Qanik nodded, gestured the other mule forward with one hand. They followed him up to where the freeway had once crossed over another road—the bridge collapsed now. They clambered down the slope to the roadway below.
What Qatik had called cylinders Horkai recognized as silos. They weren’t far, only a few hundred feet from the freeway. The two or three largest had collapsed, caving in on one another, and were little more than bits and pieces of metal ribs now. But many of the others, smaller and perhaps shielded by the larger ones, were more or less intact.
They went toward them, the two mules pointing and nudging each other. They came close to one, walked around it until Qanik pointed to a huge tear in the metal. They moved on to the next one.
“What are you looking for?” asked Horkai, but neither of them answered.
The roof of the next was gone and they passed it by. The next still was slightly larger and they walked completely around it, squeezing their way through the gap between it and the next one. Finally Qatik turned, eyebrows raised.

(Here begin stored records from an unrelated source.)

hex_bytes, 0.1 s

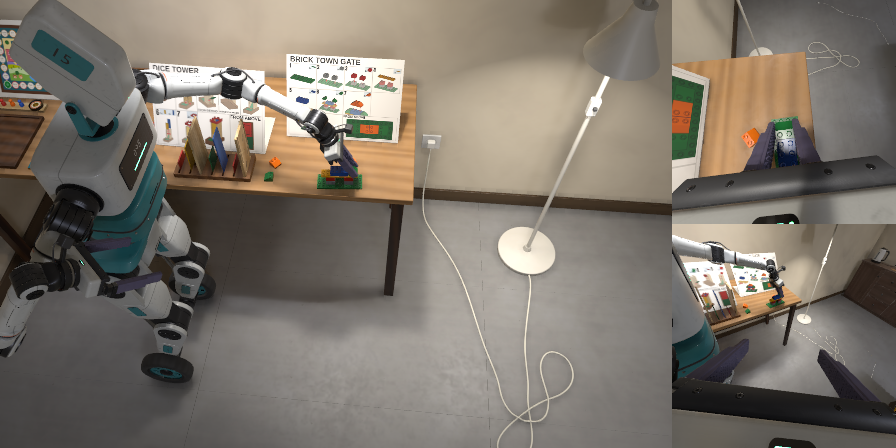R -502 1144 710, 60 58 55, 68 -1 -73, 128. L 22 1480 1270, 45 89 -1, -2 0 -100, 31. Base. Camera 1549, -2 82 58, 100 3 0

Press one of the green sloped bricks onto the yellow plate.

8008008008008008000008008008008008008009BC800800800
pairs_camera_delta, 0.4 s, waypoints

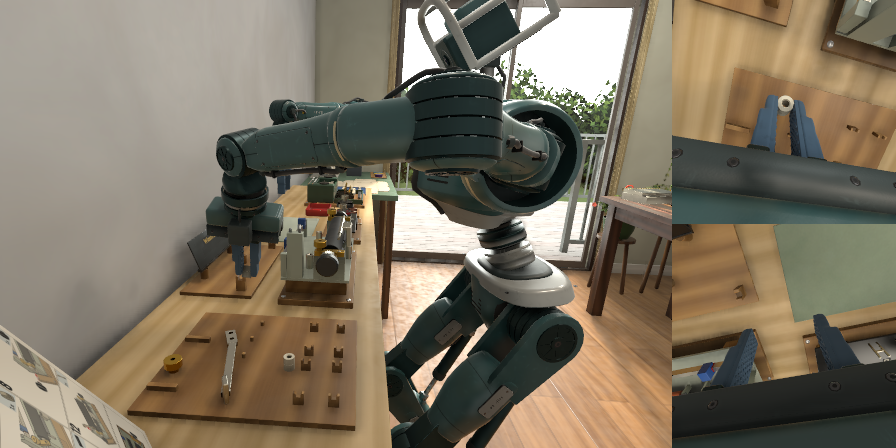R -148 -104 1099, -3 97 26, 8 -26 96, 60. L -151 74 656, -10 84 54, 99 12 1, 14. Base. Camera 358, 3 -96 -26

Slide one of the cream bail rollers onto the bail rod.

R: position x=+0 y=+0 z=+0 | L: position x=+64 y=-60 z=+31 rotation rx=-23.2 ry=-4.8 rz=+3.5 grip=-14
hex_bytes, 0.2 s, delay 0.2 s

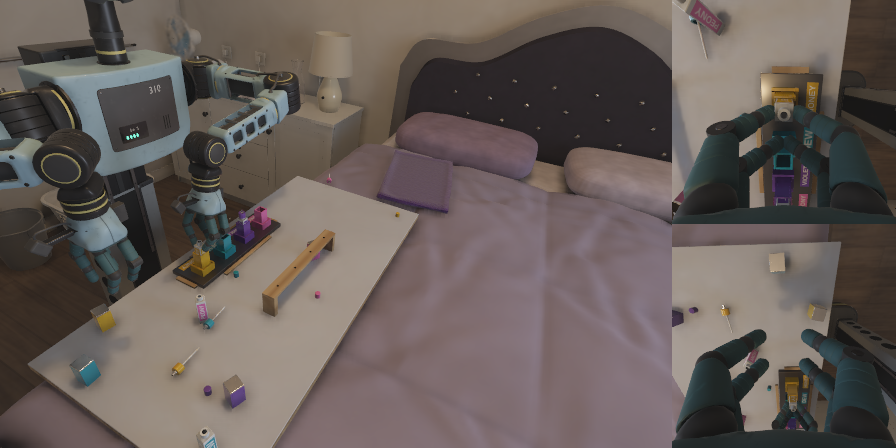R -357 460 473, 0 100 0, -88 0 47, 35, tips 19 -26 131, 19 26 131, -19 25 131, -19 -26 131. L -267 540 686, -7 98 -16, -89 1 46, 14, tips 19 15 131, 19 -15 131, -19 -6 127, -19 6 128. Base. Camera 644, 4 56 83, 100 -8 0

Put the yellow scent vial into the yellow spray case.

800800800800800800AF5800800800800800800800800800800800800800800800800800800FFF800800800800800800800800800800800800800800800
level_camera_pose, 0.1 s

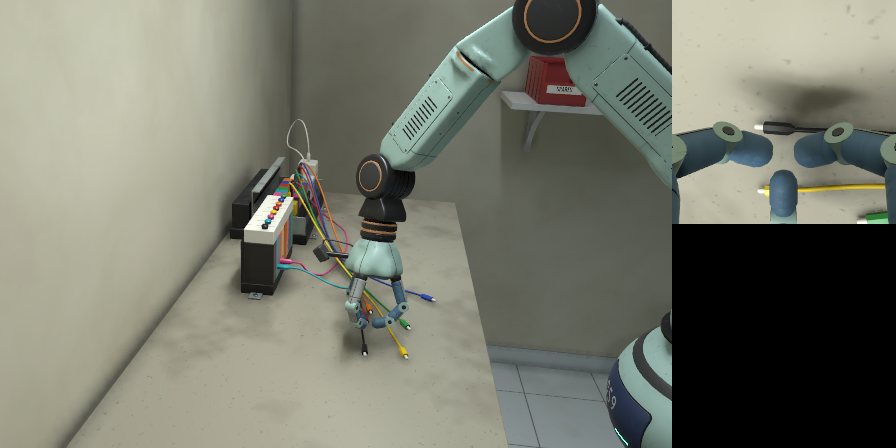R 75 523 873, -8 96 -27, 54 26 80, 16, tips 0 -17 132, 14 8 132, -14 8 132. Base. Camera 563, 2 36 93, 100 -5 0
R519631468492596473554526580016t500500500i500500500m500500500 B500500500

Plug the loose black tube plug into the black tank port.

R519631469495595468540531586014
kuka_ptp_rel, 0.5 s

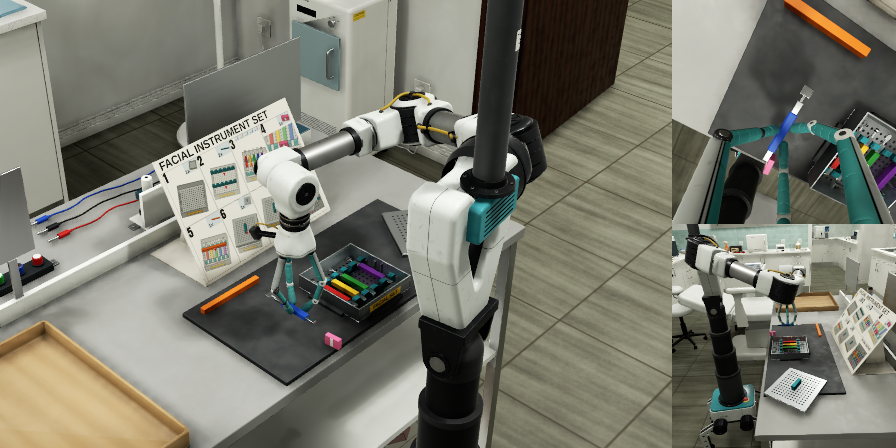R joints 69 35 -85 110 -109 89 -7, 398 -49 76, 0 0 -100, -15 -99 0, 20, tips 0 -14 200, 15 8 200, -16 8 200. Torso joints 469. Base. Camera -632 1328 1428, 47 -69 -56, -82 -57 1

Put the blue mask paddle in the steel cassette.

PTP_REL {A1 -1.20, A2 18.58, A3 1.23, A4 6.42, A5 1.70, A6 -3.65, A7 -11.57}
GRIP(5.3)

“It will do,” Qanik stated.
With Horkai’s help they found the manual hatch release and Qatik tugged on it, but nothing happened. He pulled harder and Horkai heard the metal groan, but it was not until Qanik lumbered forward and grabbed hold as well that the hatch finally sprang open and tens of thousands of husks of long-dead beetles poured out, a fine powdery dust along with it.
When it had stopped, Qatik crunched to the top of the pile and, grabbing the lip of the chute, tried to pull his way in, but the opening was too small. He shucked the two backpacks and this time wriggled in. A moment later, his gloved hand was thrust back out, waited there, palm open.
“Come on,” said Qanik, and reached up to lift Horkai off his shoulders. He hung there helpless in the air, his lifeless legs dangling, like a child’s doll, and then Qanik thrust him up to the chute opening and Qatik’s hand closed around his shirt, dragging him awkwardly in, setting him down roughly on a narrow metal ledge.